Le retour chez soi … Mais qu’est-ce que cela signifiait pour moi ? La Terre ? Je pensais à ces grandes villes surpeuplées, bruyantes, où je m’égarerais, où je me perdrais — je pensais à ces villes, comme j’avais pensé à l’océan, la deuxième ou la troisième nuit, quand j’avais voulu me précipiter dans les vagues noires. Je me noierai parmi les hommes. Je serai taciturne et attentif — un compagnon apprécié. J’aurai beaucoup de relations, des amis, et des femmes — et peut-être même une femme. Pendant un certain temps, je devrai faire un effort pour sourire, saluer en m’inclinant, me redresser, pour exécuter les mille petits gestes dont se compose la vie sur la Terre, en attendant que tous ces gestes redeviennent des réflexes. Je trouverai des intérêts nouveaux, de nouvelles occupations, auxquels je ne me donnerai pas tout entier. Non, plus jamais je ne me donnerai tout entier, à rien, ni à personne. Et peut-être, la nuit, regarderai-je dans la direction de la sombre nébuleuse, rideau noir qui voile l’éclat des deux soleils.
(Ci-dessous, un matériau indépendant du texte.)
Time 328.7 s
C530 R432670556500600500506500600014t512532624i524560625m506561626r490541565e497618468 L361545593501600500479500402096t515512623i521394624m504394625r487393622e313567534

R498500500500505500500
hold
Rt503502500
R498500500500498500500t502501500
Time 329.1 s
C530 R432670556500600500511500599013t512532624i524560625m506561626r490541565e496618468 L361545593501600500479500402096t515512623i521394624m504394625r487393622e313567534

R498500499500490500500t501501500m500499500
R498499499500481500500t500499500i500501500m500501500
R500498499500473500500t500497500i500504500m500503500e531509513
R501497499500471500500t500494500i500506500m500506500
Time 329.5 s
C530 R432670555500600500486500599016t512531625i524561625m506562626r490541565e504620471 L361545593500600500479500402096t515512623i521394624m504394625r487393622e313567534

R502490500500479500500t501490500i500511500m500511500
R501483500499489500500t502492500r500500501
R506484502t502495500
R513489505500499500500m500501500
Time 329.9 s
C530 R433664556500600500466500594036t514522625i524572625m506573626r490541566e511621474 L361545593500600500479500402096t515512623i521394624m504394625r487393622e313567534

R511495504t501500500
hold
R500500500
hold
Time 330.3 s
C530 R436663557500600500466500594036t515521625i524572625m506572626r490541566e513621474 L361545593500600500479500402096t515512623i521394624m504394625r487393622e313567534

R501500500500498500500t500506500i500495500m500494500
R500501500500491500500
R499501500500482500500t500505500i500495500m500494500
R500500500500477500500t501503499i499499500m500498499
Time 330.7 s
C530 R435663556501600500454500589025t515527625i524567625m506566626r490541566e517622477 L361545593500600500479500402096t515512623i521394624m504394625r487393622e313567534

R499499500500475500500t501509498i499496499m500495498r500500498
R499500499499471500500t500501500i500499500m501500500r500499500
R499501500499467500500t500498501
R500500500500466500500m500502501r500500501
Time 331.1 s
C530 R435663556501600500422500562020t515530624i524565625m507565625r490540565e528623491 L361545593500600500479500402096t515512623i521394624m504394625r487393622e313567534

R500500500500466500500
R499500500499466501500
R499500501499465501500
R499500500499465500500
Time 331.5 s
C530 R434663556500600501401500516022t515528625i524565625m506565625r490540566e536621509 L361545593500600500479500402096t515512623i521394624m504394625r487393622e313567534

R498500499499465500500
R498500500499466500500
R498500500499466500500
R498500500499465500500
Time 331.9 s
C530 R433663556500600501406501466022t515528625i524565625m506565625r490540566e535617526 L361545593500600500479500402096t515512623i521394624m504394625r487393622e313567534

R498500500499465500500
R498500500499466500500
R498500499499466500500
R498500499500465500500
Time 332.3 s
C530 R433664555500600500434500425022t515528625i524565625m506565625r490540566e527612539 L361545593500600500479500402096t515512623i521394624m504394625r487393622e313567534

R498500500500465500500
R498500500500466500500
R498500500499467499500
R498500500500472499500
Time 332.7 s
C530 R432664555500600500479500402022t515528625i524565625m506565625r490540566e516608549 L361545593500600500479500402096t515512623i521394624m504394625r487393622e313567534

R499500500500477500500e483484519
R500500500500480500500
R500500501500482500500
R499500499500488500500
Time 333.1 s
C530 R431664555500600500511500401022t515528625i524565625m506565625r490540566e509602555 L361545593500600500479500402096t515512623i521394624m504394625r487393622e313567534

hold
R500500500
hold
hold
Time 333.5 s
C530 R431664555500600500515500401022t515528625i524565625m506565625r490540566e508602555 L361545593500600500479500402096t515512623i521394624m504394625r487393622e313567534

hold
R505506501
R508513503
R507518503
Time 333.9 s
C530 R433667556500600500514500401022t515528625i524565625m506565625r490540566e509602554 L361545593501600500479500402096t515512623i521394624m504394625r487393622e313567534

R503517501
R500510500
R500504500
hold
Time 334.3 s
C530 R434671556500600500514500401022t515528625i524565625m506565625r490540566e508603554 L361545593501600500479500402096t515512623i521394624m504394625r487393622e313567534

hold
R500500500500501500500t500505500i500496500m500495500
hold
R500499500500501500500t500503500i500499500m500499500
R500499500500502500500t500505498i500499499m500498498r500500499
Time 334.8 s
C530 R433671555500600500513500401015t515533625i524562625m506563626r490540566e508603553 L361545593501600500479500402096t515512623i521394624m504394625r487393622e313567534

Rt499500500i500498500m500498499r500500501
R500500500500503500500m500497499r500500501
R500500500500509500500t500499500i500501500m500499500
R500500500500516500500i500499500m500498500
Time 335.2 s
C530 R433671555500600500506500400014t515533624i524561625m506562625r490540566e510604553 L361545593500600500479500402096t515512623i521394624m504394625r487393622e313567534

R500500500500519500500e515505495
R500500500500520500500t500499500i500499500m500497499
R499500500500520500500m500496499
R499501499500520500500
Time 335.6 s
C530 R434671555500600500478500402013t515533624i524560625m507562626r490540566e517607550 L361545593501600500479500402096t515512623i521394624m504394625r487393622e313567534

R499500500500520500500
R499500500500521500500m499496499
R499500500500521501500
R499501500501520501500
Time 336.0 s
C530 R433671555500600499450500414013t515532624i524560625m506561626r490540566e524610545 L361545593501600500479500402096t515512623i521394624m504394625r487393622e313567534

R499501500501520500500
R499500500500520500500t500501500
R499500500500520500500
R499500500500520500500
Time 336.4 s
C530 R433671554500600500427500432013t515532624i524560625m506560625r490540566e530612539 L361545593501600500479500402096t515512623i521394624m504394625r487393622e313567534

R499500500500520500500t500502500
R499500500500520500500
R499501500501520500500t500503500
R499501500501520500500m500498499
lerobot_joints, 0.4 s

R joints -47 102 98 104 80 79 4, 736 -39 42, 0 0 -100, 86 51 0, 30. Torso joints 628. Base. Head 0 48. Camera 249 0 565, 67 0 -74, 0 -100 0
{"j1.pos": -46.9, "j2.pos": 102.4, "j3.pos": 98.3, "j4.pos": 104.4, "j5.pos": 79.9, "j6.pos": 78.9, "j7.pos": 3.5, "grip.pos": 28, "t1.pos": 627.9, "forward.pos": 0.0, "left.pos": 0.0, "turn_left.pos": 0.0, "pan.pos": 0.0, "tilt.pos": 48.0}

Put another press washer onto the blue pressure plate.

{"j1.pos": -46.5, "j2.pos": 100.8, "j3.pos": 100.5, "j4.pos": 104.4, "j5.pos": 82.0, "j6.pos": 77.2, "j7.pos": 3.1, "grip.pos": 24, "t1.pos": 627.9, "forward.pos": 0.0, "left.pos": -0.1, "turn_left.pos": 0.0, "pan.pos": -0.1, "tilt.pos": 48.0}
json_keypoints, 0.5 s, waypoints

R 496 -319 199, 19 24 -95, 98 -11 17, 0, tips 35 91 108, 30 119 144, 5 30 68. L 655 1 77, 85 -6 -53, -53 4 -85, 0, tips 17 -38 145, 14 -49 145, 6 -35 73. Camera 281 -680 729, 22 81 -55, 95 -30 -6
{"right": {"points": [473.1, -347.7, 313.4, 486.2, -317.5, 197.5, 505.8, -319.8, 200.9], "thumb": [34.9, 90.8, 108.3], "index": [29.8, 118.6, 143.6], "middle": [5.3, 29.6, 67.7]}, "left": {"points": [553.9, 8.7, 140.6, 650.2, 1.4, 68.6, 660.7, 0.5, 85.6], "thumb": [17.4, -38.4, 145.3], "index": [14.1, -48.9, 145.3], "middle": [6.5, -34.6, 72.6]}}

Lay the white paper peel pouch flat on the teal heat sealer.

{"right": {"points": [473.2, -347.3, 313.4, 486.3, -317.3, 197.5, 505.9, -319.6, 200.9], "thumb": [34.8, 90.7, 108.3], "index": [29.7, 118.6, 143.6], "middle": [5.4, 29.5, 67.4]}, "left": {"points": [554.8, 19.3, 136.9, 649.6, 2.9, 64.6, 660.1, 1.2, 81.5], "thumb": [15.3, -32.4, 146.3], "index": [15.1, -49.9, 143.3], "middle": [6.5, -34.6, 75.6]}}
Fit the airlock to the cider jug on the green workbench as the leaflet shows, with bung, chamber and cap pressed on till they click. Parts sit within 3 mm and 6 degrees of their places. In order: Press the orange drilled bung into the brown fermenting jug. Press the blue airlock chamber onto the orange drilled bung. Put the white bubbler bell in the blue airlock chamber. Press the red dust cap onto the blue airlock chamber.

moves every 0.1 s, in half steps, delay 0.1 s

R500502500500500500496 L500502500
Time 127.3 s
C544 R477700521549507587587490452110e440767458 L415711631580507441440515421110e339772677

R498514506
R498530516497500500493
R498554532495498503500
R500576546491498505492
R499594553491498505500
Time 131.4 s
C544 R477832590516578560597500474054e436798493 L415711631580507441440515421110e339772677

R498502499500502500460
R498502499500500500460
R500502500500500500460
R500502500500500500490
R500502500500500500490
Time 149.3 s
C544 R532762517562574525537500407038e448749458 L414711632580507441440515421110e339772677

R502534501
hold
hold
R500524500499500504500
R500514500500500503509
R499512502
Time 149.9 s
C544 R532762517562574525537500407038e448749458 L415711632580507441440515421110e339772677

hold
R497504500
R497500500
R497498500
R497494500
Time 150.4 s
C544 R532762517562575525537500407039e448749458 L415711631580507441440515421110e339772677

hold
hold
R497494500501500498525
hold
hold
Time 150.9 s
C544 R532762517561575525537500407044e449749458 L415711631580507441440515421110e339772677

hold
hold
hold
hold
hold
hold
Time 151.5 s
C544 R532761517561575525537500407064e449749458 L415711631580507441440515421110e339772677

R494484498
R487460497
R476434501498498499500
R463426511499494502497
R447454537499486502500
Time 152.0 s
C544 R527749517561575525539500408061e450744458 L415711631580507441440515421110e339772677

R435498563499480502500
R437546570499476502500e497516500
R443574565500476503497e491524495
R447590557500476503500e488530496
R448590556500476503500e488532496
Et je me rappellerai tout, même ce que je pense en ce moment ; avec un sourire condescendant, mêlé d’un peu de regret, je me rappellerai mes folies et mes espoirs. Et ce Kelvin de l’avenir ne vaudra pas moins que le Kelvin du passé, qui était prêt à tout au nom d’un projet ambitieux, nommé Contact. Et personne n’aura le droit de me juger.
Snaut entra dans la cabine. Il jeta un coup d’œil circulaire, puis il arrêta son regard sur moi. Je me levai et je m’approchai de la table.
— Tu as besoin de moi ?
— Tu n’as rien à faire ? dit-il. Je pourrais te donner du travail … des calculs. Oh, pas un travail très urgent …
Je souris :
— Je te remercie, ce n’est pas la peine.
Il regardait par la fenêtre :
— Tu en es bien sûr ?
— Oui … je pensais à différentes choses, et …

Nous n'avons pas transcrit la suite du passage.